Edit Contour Data
The Edit Contour Data dialog contains a variety of options for setting the Contour Type and the method used to compute contours.
To access Edit Contour Data:
- Select Presets > Contour > Edit Contour
from the Stereonet 2D or Stereonet 3D ribbon.
Edit Contour Data is also available in the Contours entity's Properties pane.
Contour Data
The data that is contoured on the stereonet is determined by the selection of the Contour Data in the Edit Contour Data dialog. You may select one of the following data types to contour:
The Contour Data can also be selected in the Contour entity's Properties pane.
POLE VECTOR DENSITY
If Pole Vector Density is selected, then the contours will represent either pole or dip vector concentrations, according to the selection of the Pole/Dip Vector Mode.
See the Pole Vector Contour topic for details.
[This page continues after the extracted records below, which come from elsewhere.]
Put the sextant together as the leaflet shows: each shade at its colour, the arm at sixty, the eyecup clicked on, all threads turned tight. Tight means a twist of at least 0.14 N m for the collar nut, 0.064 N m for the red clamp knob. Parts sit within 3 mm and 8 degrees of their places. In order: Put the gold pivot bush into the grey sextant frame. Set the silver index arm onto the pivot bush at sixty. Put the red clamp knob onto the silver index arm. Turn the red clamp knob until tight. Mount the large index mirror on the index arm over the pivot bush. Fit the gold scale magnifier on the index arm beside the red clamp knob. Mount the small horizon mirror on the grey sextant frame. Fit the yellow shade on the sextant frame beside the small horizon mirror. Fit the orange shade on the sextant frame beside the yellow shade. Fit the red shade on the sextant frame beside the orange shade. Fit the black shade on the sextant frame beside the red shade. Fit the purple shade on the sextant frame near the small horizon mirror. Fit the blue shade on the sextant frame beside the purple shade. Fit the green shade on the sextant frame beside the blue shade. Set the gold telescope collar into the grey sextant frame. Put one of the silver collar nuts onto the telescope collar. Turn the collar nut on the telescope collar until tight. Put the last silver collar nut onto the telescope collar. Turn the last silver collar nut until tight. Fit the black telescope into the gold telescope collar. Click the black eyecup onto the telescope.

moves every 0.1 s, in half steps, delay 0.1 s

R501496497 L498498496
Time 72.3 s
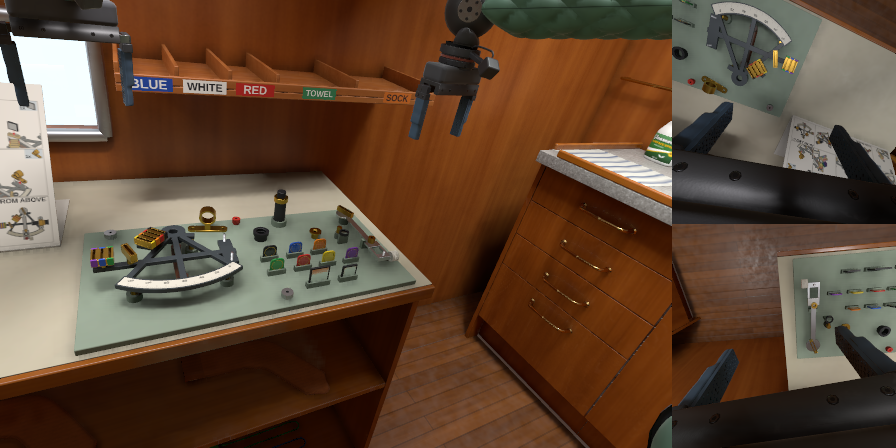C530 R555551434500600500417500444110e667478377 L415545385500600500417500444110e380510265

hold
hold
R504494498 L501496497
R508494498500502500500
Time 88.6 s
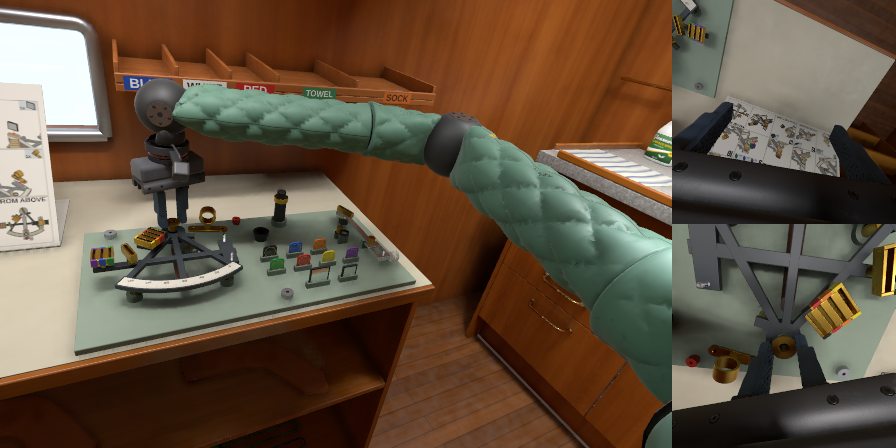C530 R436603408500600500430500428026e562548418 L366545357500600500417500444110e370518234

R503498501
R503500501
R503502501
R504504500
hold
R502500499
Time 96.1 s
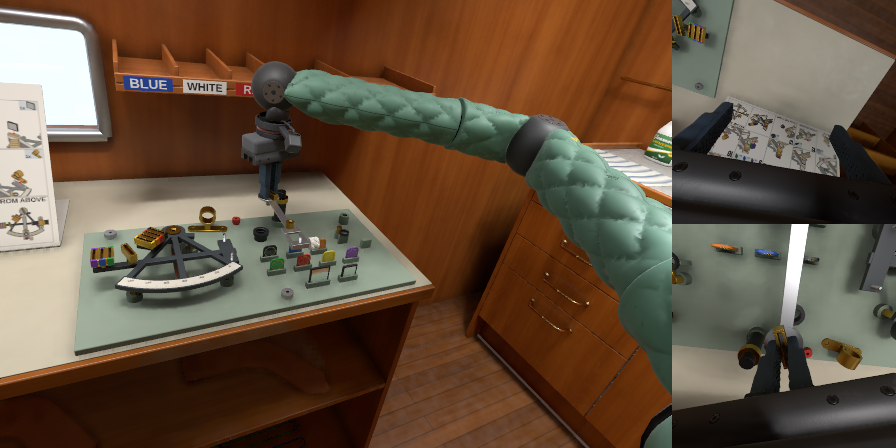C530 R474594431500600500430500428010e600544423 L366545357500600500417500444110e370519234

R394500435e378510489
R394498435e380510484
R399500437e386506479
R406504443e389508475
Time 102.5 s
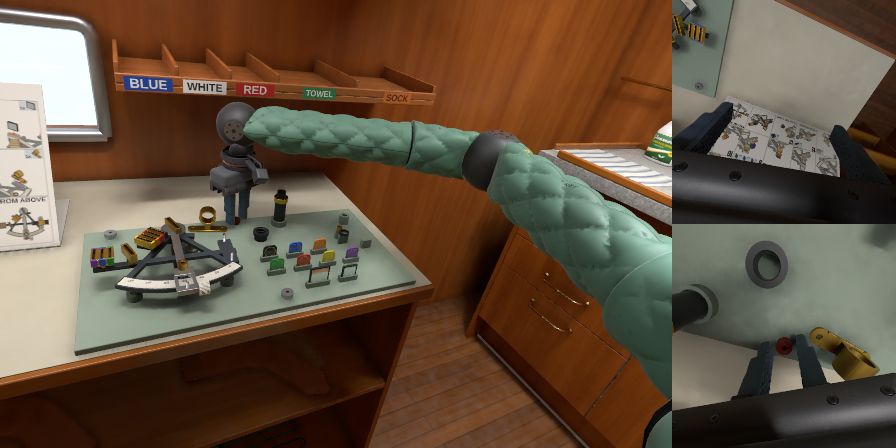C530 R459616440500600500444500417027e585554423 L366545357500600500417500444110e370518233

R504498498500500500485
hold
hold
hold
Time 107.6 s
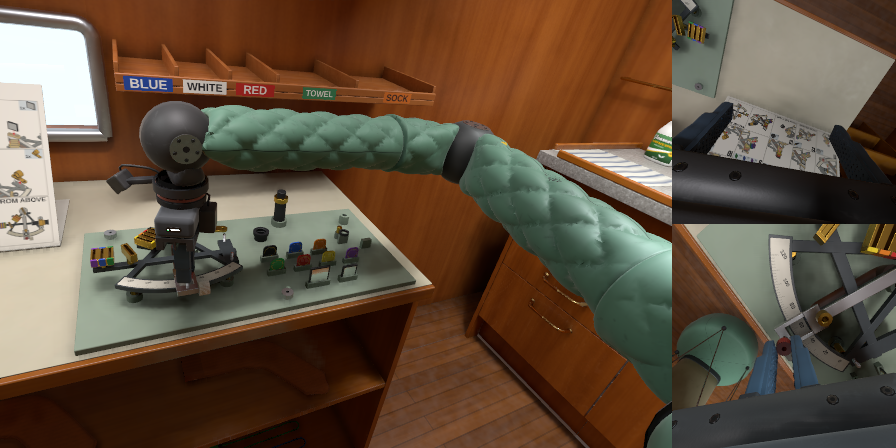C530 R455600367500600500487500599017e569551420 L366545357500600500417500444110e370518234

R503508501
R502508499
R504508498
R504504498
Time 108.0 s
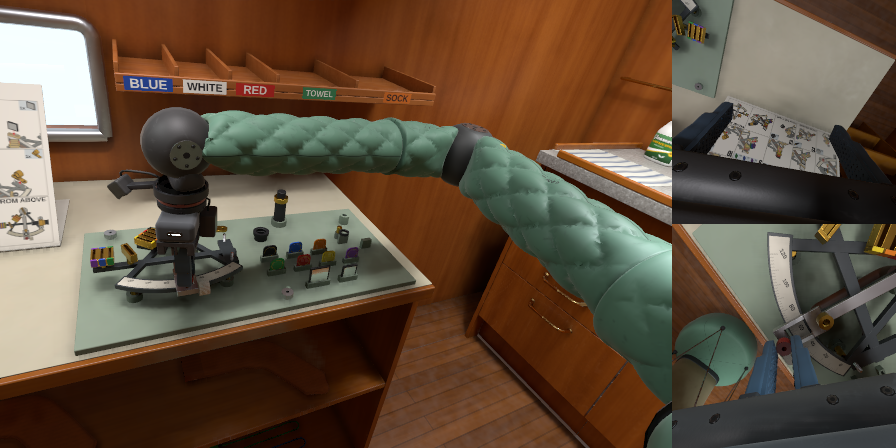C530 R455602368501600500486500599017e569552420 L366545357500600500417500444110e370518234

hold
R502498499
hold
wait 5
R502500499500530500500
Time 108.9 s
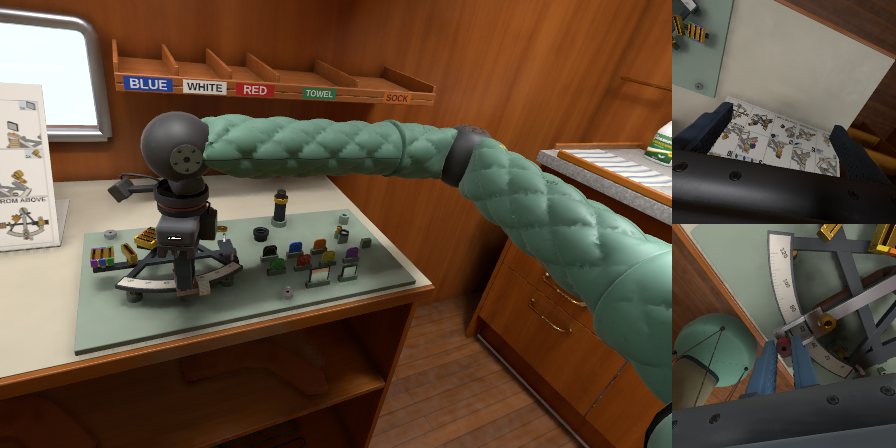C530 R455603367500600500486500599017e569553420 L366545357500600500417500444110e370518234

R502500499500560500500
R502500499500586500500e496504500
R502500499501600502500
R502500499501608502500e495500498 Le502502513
INTERSECTION VECTOR DENSITY
If Intersection Vector Density is selected, then the contours will represent the concentration of intersections. See the Intersection Vector Contour topic for details.
QUANTITATIVE
If the Quantitative option is selected, then you may choose a Quantitative (i.e., numeric) data column from the Pole Data Grid, and the selected data will be contoured on the Stereonet. See the Quantitative Contour topic for details.
Density Calculation
The following options are available, which control the way that Dips computes the density concentration values for the data:
- Distribution
- Fisher
- Schmidt
- Count Circle Size
The Schmidt distribution method provides very quick computation time and, for large amounts of data, produces concentration values which are very similar to those obtained with the Fisher method. When the quantity of data is limited, however, the Schmidt distribution produces very crude contour diagrams and often misleading results, since each measurement is assumed to be 100 percent accurate and any existing errors are exaggerated due to a lack of data. Therefore, in this case, it is advisable to use the Fisher distribution, since it tends to suppress any undue influence that a single measurement might have on the data contained in a limited data set. When you have lots of data, there is little difference between the plots generated by the two methods, and the Schmidt distribution is faster.
FISHER DISTRIBUTION
In the Fisher method, each pole is assigned a normal influence or Fisher distribution over the surface of the sphere, rather than a point value, as in the Schmidt method. The integrated zone of influence is a bell-shaped distribution with a maximum height of 1, and a basal radius twice that of the counting circle radius. The influence contribution to a grid point is represented by the height of the influence zone immediately above the grid point. In this method, the total influence of an individual pole is the same as in the Schmidt method, but its distribution of influence reflects an assumed probability of measurement error. For large quantities of data, this option will produce similar results to the familiar Schmidt option. The real strength of the Fisher option is in "smoothing" density plots for sparse data sets.
SCHMIDT DISTRIBUTION
The Schmidt distribution is the classical method, in which each pole is assigned a constant influence value of 1. The integrated zone of influence is a cylinder of constant height with a radius equal to the radius of the counting circle. A counting grid is superimposed on the stereonet plane, or in the case of Dips, on the surface of the reference sphere. Convention dictates the use of a counting circle with an area equivalent to 1% of the lower hemisphere surface. For each pole plotted, any grid point falling within a circle of arbitrary constant radius centered on this pole is incremented by the value of the pole. After the influence of all plotted poles is thus distributed, the density plotted at each grid point is calculated by dividing the pole count at that grid point by the total pole influence.
COUNT CIRCLE
You can customize the Count Circle Size used in the contour calculations.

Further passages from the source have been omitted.